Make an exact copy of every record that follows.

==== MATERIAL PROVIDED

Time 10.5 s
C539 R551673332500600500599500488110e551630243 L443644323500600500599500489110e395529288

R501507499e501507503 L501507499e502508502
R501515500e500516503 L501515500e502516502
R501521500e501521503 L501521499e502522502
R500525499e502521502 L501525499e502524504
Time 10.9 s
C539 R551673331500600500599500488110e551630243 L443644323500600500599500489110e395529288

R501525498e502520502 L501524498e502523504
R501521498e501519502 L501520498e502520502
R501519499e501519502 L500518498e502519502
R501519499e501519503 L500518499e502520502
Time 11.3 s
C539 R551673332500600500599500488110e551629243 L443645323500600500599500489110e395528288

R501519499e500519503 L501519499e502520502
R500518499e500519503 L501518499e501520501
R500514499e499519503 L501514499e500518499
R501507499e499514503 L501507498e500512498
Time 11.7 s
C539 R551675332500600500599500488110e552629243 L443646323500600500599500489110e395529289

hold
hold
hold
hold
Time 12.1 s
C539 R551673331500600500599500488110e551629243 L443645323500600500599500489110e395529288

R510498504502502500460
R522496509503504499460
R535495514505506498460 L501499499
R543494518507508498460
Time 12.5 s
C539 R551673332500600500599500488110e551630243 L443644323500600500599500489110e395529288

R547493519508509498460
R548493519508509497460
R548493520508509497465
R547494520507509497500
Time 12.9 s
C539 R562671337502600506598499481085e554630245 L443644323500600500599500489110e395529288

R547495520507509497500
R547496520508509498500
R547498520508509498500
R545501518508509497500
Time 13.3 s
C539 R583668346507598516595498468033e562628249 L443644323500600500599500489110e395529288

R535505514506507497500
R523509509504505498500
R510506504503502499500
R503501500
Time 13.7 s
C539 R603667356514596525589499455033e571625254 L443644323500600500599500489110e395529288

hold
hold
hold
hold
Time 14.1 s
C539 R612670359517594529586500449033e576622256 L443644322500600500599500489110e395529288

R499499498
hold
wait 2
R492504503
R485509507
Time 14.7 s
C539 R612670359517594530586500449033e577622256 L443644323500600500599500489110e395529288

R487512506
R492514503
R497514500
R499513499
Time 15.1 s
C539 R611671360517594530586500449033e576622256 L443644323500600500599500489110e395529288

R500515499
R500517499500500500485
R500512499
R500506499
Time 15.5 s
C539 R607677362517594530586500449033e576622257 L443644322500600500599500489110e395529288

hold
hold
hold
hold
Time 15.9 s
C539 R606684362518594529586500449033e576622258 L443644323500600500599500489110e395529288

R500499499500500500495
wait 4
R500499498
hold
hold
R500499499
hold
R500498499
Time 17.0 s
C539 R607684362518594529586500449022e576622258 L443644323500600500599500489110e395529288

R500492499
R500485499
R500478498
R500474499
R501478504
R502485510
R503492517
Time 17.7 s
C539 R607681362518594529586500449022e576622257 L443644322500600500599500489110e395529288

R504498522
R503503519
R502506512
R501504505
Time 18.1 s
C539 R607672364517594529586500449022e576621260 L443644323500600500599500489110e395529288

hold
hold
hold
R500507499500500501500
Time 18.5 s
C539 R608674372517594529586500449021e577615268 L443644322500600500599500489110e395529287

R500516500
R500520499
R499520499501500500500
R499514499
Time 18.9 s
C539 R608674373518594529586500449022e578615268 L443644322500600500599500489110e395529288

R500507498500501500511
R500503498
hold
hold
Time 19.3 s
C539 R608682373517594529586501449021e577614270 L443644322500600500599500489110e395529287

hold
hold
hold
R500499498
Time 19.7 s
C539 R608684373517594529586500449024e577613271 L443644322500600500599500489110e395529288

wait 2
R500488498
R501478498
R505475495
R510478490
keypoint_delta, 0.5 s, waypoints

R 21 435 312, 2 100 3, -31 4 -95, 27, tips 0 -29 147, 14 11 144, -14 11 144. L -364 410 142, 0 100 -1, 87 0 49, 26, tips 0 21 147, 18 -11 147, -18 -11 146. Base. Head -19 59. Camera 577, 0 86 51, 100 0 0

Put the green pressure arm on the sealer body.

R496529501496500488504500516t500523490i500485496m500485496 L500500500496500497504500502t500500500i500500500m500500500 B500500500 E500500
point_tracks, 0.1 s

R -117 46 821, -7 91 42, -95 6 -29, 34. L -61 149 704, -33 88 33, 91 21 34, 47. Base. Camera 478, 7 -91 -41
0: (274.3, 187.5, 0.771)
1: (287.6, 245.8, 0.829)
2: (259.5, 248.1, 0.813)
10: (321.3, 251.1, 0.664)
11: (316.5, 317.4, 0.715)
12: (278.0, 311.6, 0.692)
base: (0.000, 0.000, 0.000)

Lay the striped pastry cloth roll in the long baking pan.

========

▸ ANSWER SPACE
Time 10.5 s
C539 R551673332500600500599500488110e551630243 L443644323500600500599500489110e395529288

R501507499e501507503 L501507499e502508502
R501515500e500516503 L501515500e502516502
R501521500e501521503 L501521499e502522502
R500525499e502521502 L501525499e502524504
Time 10.9 s
C539 R551673331500600500599500488110e551630243 L443644323500600500599500489110e395529288

R501525498e502520502 L501524498e502523504
R501521498e501519502 L501520498e502520502
R501519499e501519502 L500518498e502519502
R501519499e501519503 L500518499e502520502
Time 11.3 s
C539 R551673332500600500599500488110e551629243 L443645323500600500599500489110e395528288

R501519499e500519503 L501519499e502520502
R500518499e500519503 L501518499e501520501
R500514499e499519503 L501514499e500518499
R501507499e499514503 L501507498e500512498
Time 11.7 s
C539 R551675332500600500599500488110e552629243 L443646323500600500599500489110e395529289

hold
hold
hold
hold
Time 12.1 s
C539 R551673331500600500599500488110e551629243 L443645323500600500599500489110e395529288

R510498504502502500460
R522496509503504499460
R535495514505506498460 L501499499
R543494518507508498460
Time 12.5 s
C539 R551673332500600500599500488110e551630243 L443644323500600500599500489110e395529288

R547493519508509498460
R548493519508509497460
R548493520508509497465
R547494520507509497500
Time 12.9 s
C539 R562671337502600506598499481085e554630245 L443644323500600500599500489110e395529288

R547495520507509497500
R547496520508509498500
R547498520508509498500
R545501518508509497500
Time 13.3 s
C539 R583668346507598516595498468033e562628249 L443644323500600500599500489110e395529288

R535505514506507497500
R523509509504505498500
R510506504503502499500
R503501500
Time 13.7 s
C539 R603667356514596525589499455033e571625254 L443644323500600500599500489110e395529288

hold
hold
hold
hold
Time 14.1 s
C539 R612670359517594529586500449033e576622256 L443644322500600500599500489110e395529288

R499499498
hold
wait 2
R492504503
R485509507
Time 14.7 s
C539 R612670359517594530586500449033e577622256 L443644323500600500599500489110e395529288

R487512506
R492514503
R497514500
R499513499
Time 15.1 s
C539 R611671360517594530586500449033e576622256 L443644323500600500599500489110e395529288

R500515499
R500517499500500500485
R500512499
R500506499
Time 15.5 s
C539 R607677362517594530586500449033e576622257 L443644322500600500599500489110e395529288

hold
hold
hold
hold
Time 15.9 s
C539 R606684362518594529586500449033e576622258 L443644323500600500599500489110e395529288

R500499499500500500495
wait 4
R500499498
hold
hold
R500499499
hold
R500498499
Time 17.0 s
C539 R607684362518594529586500449022e576622258 L443644323500600500599500489110e395529288

R500492499
R500485499
R500478498
R500474499
R501478504
R502485510
R503492517
Time 17.7 s
C539 R607681362518594529586500449022e576622257 L443644322500600500599500489110e395529288

R504498522
R503503519
R502506512
R501504505
Time 18.1 s
C539 R607672364517594529586500449022e576621260 L443644323500600500599500489110e395529288

hold
hold
hold
R500507499500500501500
Time 18.5 s
C539 R608674372517594529586500449021e577615268 L443644322500600500599500489110e395529287

R500516500
R500520499
R499520499501500500500
R499514499
Time 18.9 s
C539 R608674373518594529586500449022e578615268 L443644322500600500599500489110e395529288

R500507498500501500511
R500503498
hold
hold
Time 19.3 s
C539 R608682373517594529586501449021e577614270 L443644322500600500599500489110e395529287

hold
hold
hold
R500499498
Time 19.7 s
C539 R608684373517594529586500449024e577613271 L443644322500600500599500489110e395529288

wait 2
R500488498
R501478498
R505475495
R510478490
keypoint_delta, 0.5 s, waypoints

R 21 435 312, 2 100 3, -31 4 -95, 27, tips 0 -29 147, 14 11 144, -14 11 144. L -364 410 142, 0 100 -1, 87 0 49, 26, tips 0 21 147, 18 -11 147, -18 -11 146. Base. Head -19 59. Camera 577, 0 86 51, 100 0 0

Put the green pressure arm on the sealer body.

R496529501496500488504500516t500523490i500485496m500485496 L500500500496500497504500502t500500500i500500500m500500500 B500500500 E500500
point_tracks, 0.1 s

R -117 46 821, -7 91 42, -95 6 -29, 34. L -61 149 704, -33 88 33, 91 21 34, 47. Base. Camera 478, 7 -91 -41
0: (274.3, 187.5, 0.771)
1: (287.6, 245.8, 0.829)
2: (259.5, 248.1, 0.813)
10: (321.3, 251.1, 0.664)
11: (316.5, 317.4, 0.715)
12: (278.0, 311.6, 0.692)
base: (0.000, 0.000, 0.000)

Lay the striped pastry cloth roll in the long baking pan.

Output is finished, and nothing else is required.